Malgré l’avancement des travaux, la Première Ministre a insisté sur la nécessité d’accélérer les opérations d’expropriation et d’indemnisation des populations concernées afin d’éviter tout retard dans l’exécution du projet.
« Le principal défi aujourd’hui reste l’expropriation et l’indemnisation des populations concernées sur certains tronçons. Nous nous sommes entendus avec notre partenaire chinois, dans le cadre du programme SICOMINES, pour finaliser ces opérations afin de permettre l’achèvement du projet dans les délais prévus, idéalement d’ici septembre 2027 », a-t-elle indiqué.
Le partenariat sino-congolais mis au service des infrastructures

La Cheffe du Gouvernement a enfin salué les retombées du partenariat sino-congolais revisité sous l’impulsion du Président de la République, estimant que celui-ci permet désormais d’accroître les investissements dans les infrastructures structurantes au bénéfice direct des populations.
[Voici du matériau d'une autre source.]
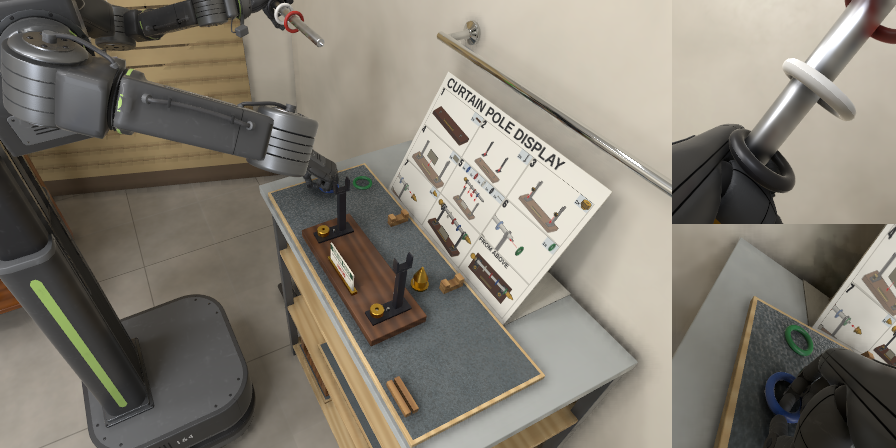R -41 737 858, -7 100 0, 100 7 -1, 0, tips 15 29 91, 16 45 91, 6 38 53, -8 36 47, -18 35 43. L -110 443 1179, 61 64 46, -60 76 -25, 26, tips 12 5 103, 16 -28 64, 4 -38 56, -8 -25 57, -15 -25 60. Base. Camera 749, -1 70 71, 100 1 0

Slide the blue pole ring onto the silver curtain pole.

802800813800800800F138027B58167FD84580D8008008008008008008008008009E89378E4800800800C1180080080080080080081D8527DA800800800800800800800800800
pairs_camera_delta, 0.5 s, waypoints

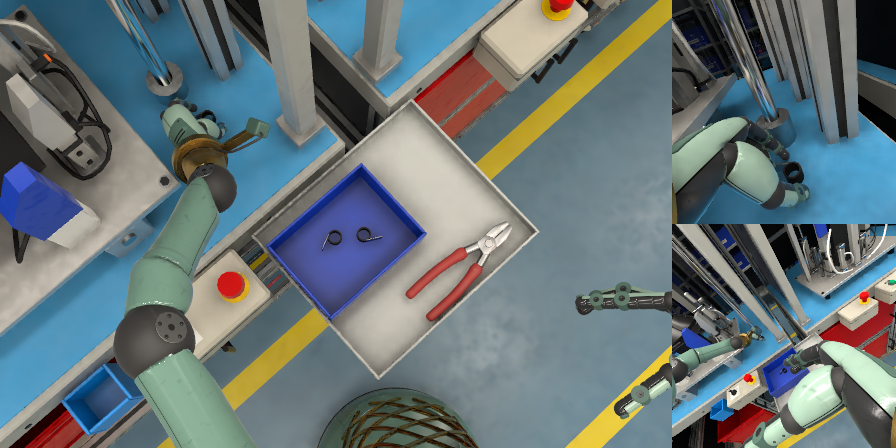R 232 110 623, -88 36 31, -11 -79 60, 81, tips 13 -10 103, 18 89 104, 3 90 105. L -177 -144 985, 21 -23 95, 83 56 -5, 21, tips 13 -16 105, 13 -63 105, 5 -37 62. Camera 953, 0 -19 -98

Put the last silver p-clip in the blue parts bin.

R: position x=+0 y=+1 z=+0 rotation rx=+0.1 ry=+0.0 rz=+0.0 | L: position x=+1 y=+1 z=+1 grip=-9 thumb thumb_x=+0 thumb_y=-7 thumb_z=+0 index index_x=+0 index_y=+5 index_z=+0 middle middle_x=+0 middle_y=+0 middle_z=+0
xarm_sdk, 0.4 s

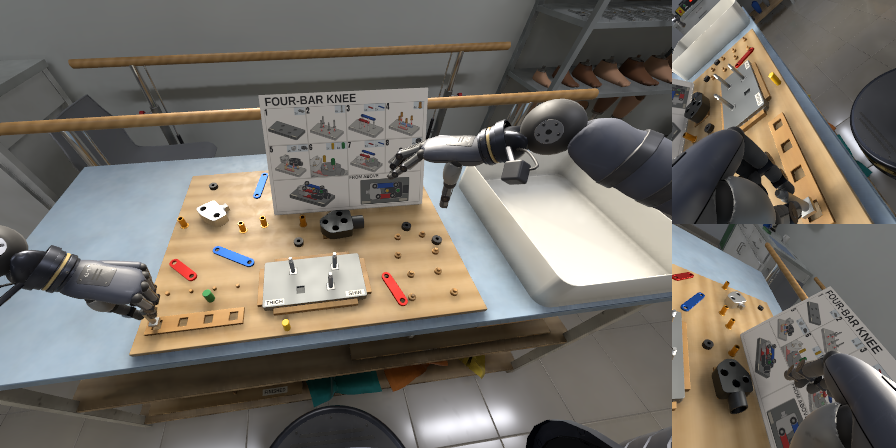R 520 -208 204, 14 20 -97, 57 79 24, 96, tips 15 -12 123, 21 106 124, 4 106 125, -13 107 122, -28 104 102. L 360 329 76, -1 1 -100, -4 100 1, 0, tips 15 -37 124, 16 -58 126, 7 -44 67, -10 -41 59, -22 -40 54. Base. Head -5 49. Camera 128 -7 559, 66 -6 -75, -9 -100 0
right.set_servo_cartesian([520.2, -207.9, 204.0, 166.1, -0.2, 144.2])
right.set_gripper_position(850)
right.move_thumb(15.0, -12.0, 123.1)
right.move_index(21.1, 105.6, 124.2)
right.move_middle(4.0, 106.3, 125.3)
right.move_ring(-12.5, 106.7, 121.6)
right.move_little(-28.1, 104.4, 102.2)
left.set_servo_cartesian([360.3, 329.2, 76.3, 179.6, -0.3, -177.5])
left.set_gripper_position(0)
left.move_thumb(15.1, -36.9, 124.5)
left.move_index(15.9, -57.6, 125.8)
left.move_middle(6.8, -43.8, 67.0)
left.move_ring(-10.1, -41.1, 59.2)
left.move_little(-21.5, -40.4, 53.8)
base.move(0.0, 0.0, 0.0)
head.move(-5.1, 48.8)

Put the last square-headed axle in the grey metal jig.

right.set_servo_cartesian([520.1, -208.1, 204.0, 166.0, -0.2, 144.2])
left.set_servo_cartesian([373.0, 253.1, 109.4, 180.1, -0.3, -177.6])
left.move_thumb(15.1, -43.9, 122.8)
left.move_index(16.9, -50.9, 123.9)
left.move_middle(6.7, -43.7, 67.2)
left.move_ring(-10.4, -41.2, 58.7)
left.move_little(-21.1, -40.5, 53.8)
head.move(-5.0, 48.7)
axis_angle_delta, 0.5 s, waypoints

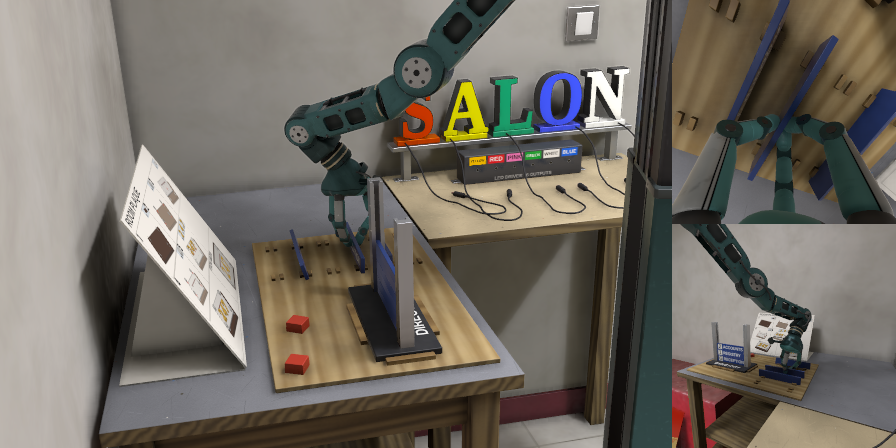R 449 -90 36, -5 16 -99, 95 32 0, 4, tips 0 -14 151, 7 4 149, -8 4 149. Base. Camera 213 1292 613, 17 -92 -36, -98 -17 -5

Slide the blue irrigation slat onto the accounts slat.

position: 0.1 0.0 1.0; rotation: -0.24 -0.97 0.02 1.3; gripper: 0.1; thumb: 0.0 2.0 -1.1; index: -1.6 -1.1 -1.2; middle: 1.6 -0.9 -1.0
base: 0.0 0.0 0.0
« Aujourd’hui, les résultats commencent à être visibles. Les travaux ne concernent pas seulement Kinshasa. Ils s’inscrivent dans une dynamique plus large de connexion des provinces et des grands corridors économiques du pays », a-t-elle conclu.
Le projet des rocades s’inscrit dans le troisième pilier du Programme d’Actions du Gouvernement 2024-2028 consacré à « l’aménagement du territoire national en vue d’une connectivité maximale », avec pour objectif de renforcer les infrastructures stratégiques et d’améliorer durablement la mobilité urbaine et interprovinciale.